North Korea Needs to Fear U.S. Reprisal

By Paul Dibb
December 06, 2010

North Korea is playing with fire.

It has torpedoed a South Korean warship, fired artillery shells at the island of Yeonpyeong and showed off to a former US nuclear scientist its latest - and apparently impressive - uranium enrichment capability.

Last week, Pyongyang threatened to "wage second and even third rounds of attacks without any hesitation" if the US and South Korea went ahead with naval exercises. In response, for the first time since 1995, the US deployed an aircraft carrier into the Yellow Sea, between the Korean peninsula and China.

Beijing has expressed "concern" about these military exercises but it steadfastly refuses to blame the North for any provocation. All Beijing proposes to do to calm the situation is to restart the six-party talks, which the US, Japan and South Korea have rejected as not being productive in the current circumstances.

The question that now arises is whether North Korea is going to keep on escalating its military provocation. Is it going to cross the point where the US and South Korea have to respond?

The dangers here are acute. North Korea has an unknown (but small) number of nuclear weapons, an army of more than one million, and thousands of artillery guns capable of raining destruction on the National Capital Area, centred on Seoul, which has a population of more than 24 million.

The key issue is can North Korea be deterred? There are two schools of thought: one considers that the North's leaders are rational and that deterrence will work; the other believes that the leadership is cut off from reality and may well think the US does not have the stomach for war. The fact that Washington has deployed an aircraft carrier off the peninsula without provoking a response from Pyongyang supports the first school. But the North's escalating rhetoric and reckless military actions suggest ominously the second school may just be right.

Nuclear deterrence theory has it that North Korea will be deterred from the pre-emptive use of nuclear weapons against the South because of the certainty of a US nuclear retaliation. If the US did not respond in this way the entire fabric of extended nuclear deterrence that applies to its other allies - including Japan and Australia - would be destroyed.

It may, however, be time for Washington to indicate more clearly - perhaps through Beijing - what would happen to North Korea if it did something really stupid. The US has the capability to decapitate the leadership of the North, destroy its much-prized military forces and take out its nuclear weapons facilities. Beijing must ensure Pyongyang understands this.

Then there is the other nightmare that the North's leadership will snap and carry out a massive artillery barrage on Seoul. What should Washington's response be to that? Damage to the conurbation containing almost half of South Korea's population would be devastating. It would maim the South Korean economy (which is Australia's third-largest export market). The US response would have to involve an overwhelming conventional attack on Pyongyang, much like the "shock and awe" destruction of Baghdad. Again, logic tells us that Pyongyang is effectively deterred by this knowledge. But we cannot be sure, unless it is conveyed to them.

Short of these extreme scenarios, a more likely future is that North Korea will continue to indulge in reckless but well-calibrated, lesser military adventures - as it has done recently. It is in these contingencies that some new form of intermediate deterrent policy is needed, short of the apocalyptic all-out war examples set out above. Thus, if Pyongyang thinks that it can get away with sinking a US warship - without retaliation - it may just be tempted. So the US needs to have a more inclusive declaratory strategy that might - for example - involve strikes on North Korean naval bases. If it does not, there is a risk that Pyongyang may think that it can get away with ever-increasing escalation.

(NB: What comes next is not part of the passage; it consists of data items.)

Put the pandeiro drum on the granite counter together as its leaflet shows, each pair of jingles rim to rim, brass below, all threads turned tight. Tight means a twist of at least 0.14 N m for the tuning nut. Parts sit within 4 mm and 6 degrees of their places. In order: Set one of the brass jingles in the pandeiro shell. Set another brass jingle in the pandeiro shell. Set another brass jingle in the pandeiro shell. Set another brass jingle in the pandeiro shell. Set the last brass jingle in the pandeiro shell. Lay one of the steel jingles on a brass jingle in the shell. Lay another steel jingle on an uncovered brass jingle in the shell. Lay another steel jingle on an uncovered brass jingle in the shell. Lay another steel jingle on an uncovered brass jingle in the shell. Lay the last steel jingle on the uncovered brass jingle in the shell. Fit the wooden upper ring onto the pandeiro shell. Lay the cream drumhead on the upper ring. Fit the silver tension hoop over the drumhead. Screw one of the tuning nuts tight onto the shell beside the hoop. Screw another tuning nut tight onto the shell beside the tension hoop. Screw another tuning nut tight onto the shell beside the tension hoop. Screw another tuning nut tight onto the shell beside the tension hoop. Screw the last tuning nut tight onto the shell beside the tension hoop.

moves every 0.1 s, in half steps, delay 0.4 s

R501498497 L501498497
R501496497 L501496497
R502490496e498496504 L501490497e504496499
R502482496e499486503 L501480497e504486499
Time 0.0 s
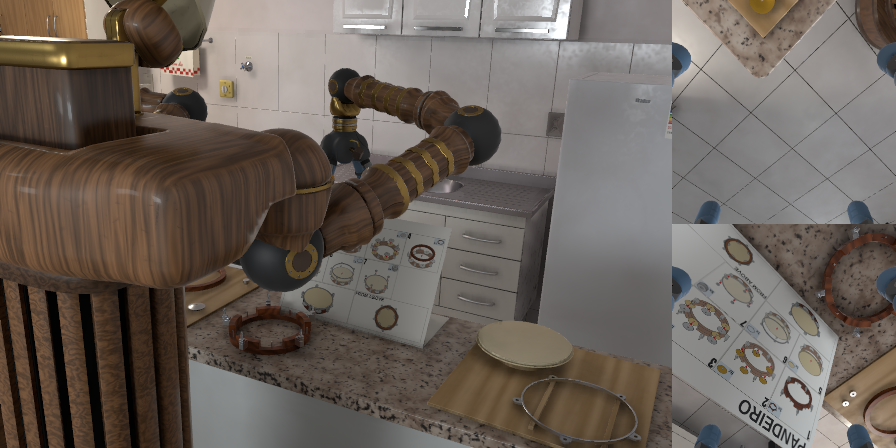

All this is thinking the unthinkable. But it is simply not good enough to argue - as diplomats are wont to do - that the current situation is just an unstable moment in the leadership transition in Pyongyang, and that everything will settle down peacefully.

In this regard, it is about time Beijing took its responsibilities more seriously. China is now a major power and it is North Korea's only ally and major source of economic support. It is not good enough for Beijing to pretend that this is not a dangerous situation. And Beijing needs to understand that its unquestioning support of the North has hurt its strategic reputation in the broader region.